你总觉得吵架是坏事,对吧?脸红脖子粗,嗓门一声比一声高,伤和气不说,还显得自己特没水平。我以前也这么想,直到后来,我才咂摸出点儿别的味儿来——吵架这事儿,有时候像野地里擦亮的火柴,光不大,还烫手,但偏偏能照见点你平时压根儿看不见的东西。
就说我爸妈那次。为装修客厅用什么灯,他俩能吵一整个周末。我妈要水晶吊灯,亮堂,气派;我爸要隐藏式筒灯,简约,好打扫。俩人从审美吵到实用,从电费吵到谁负责擦灯泡。我听得头疼,躲回房间。可就在我觉得他俩快为个灯泡离婚的时候,我听见我妈嗓门忽然低了:“……你记不记得咱们第一个家,那个总闪的日光灯管?”我爸没吱声。过了好一会儿,他才嘟囔:“怎么不记得,你总说那灯光冷,照得饭都不香了。”吵声停了。后来,客厅装了一盏样式简单但光线特别温暖的主灯,旁边巧妙地嵌了几颗小射灯。那场争吵,像一把粗暴的铲子,无意中挖出了他们共同记忆里那块被遗忘的基石——对“家”的温度的共同渴望。吵的是灯,亮的却是这么多年一起走过的路。
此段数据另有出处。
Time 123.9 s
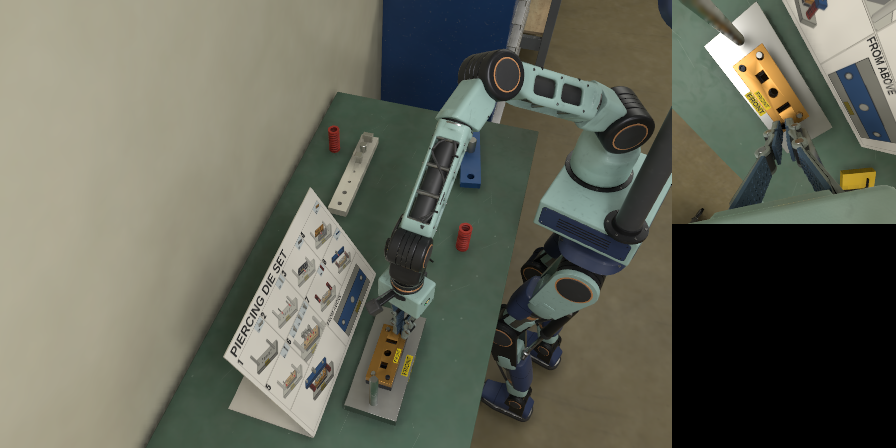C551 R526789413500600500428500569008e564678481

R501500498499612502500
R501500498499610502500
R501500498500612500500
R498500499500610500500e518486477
学校里的辩论赛也算一种“文明的吵”。我们班为个历史事件该定性为进步还是倒退,辩得水火不容。对面同学脸红筋暴,引经据典;我们这边也不甘示弱,数据案例往外抛。中场休息时,我灌着水,心里却咯噔一下:对方提出的那个角度,我怎么就没想到?虽然最后我们还是坚持了自己的立场,但赛后,好几个辩友都偷偷去查了对方提到的冷门资料。那场面红耳赤的较量,没有让我们更固执,反而像一根针,扎破了我们每个人认知上那个鼓鼓囊囊、自以为是的口袋。吵的是观点,通的是思路。
最有意思的是有一次跟最好的朋友闹翻。原因小得可笑,好像就是她开了句我新发型的玩笑,我那天心情不好,话赶话就戗起来了。我们争的不是发型,是“你尊不尊重我”、“在不在乎我的感受”。冷战了几天,难受得很。后来她先找我,没直接道歉,就发了张我们以前的合照,头发都被风吹得跟疯子似的,两个人笑得龇牙咧嘴。我盯着照片,气一下就泄了。那场争吵,像一面突然举到面前的镜子,照见的不是我难看的发型,而是我们之间那根名为“在意”的弦,绷得有多紧。脆弱,也珍贵。吵的是当下,看清的是分量。
所以你看,吵架这玩意儿,它表面是撕扯,内里却可能是一种笨拙的碰撞。就像两块石头狠狠撞在一起,火星四溅,疼是真疼,但没人能否认,有时光就在那一瞬间溅出来了。它撞开表面的客套,逼着你去直视分歧底下埋着什么——是未被满足的需求,是未被理解的历史,是过于在乎而导致的脆弱。它不优雅,不和谐,甚至有点难看,但你不能说它全是破坏。它撕开一个口子,让一些平常捂着盖着、说不出口的真东西,能透透气。
我不是说要去到处找人吵架。但至少,当下次争吵的苗头冒出来,或者当你身处一场激烈的辩论时,也许可以稍稍分神,看一眼那飞溅的言语火星背后,是不是有某种你从未察觉的微光,正努力地试图照亮点什么。那一点光亮,可能才是争吵真正想让你看见的。